The MCI-NC patients seemed to comprise 3 groups: people with low scores (well into the negative range centered around −1), people with scores around 0 (borderline cases), and people with high scores (well into the positive range centered around +1). We examined the longitudinal trajectories of these three subgroups separately, by obtaining SPARE-AD scores of all follow-ups. We used the following three ranges to subdivide the MCI-NC: SPARE-AD scores > 0.5 (part 1), SPARE-AD scores between −05 and 0.5 (part 2), and SPARE-AD scores below −0.5 (part 3). The average baseline and follow-up SPARE-AD scores are shown in , along with the trajectory of the average SPARE-AD score of the MCI-C group.
Trajectories of average SPARE-AD scores for MCI-C and sub-groups of MCI-NC. Scan #3 is on the average 12 months after Scan #1.
Integration of SPARE-AD and CSF in MCI
We only had a complete set of SPARE-AD and CSF biomarker measurements for a subset of 120 MCI patients with follow-up. jointly plots the CSF biomarkers data with SPARE-AD scores for MCI subjects. In order to evaluate the predictive value of combinations of imaging and CSF biomarkers, we used the weka software (http://www.cs.waikato.ac.nz/ml/weka/
), with input that features the SPARE-AD and various CSF biomarkers. A linear support vector machine (SVM)(Vapnik, 1998
) was used in a 5-fold cross-validation framework (20% of the data was left out, training was performed on the rest, and testing on the left-out patients; this procedure was repeated 5 times, with a different set of patients left out each time). The resulting classification accuracies and area under the curve (AUC) measures are shown in . For the SPARE-AD, we also repeated this experiment on all 239 patients (recall that we had CSF and SPARE-AD values for only a subset of 120 patients, whereas we had SPARE-AD values for all 239 patients).

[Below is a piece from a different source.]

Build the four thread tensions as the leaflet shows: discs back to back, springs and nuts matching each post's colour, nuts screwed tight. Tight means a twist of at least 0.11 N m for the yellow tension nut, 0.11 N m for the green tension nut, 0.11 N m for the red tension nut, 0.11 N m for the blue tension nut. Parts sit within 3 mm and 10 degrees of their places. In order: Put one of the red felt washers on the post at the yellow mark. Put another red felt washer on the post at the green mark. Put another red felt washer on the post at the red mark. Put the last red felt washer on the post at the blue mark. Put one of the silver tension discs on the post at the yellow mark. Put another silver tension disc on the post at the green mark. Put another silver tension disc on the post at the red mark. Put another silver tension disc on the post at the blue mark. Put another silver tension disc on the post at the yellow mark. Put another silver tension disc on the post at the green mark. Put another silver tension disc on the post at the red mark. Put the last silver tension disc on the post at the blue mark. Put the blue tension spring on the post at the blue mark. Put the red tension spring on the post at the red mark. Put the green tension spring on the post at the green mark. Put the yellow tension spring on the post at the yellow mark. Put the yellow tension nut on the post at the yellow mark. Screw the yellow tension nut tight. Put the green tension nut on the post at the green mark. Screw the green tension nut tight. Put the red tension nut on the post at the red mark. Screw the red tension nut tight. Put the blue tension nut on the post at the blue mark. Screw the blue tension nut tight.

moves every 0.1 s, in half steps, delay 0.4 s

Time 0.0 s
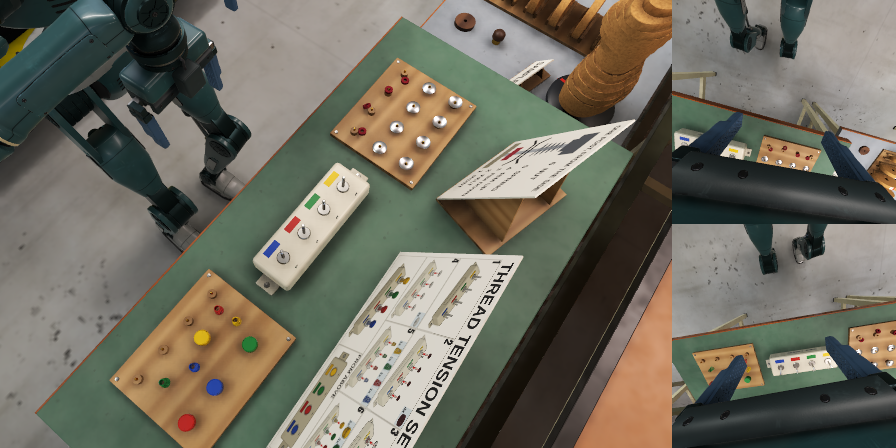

Scatterplots of SPARE-AD against CSF markers Aβ42 and t-tau. The two oblique lines represent the SVM classifiers achieving two different levels of sensitivity, i.e. correct classification of MCI-C: ~82% (dotted line) and ~92% (solid line).
Classification of MCI-C vs. MCI-NC
In order to graphically show the joint value of SPARE-AD and CSF biomarkers, in Fig. 7 we plot the SPARE-AD against CSF tau and Aβ42. In the same plots we include two SVM classifiers determined for different levels of sensitivity (by varying the cost of misclassification of MCI-C relative to MCI-NC, one can create many such SVM separating lines, each of which corresponds to a different point on the ROC).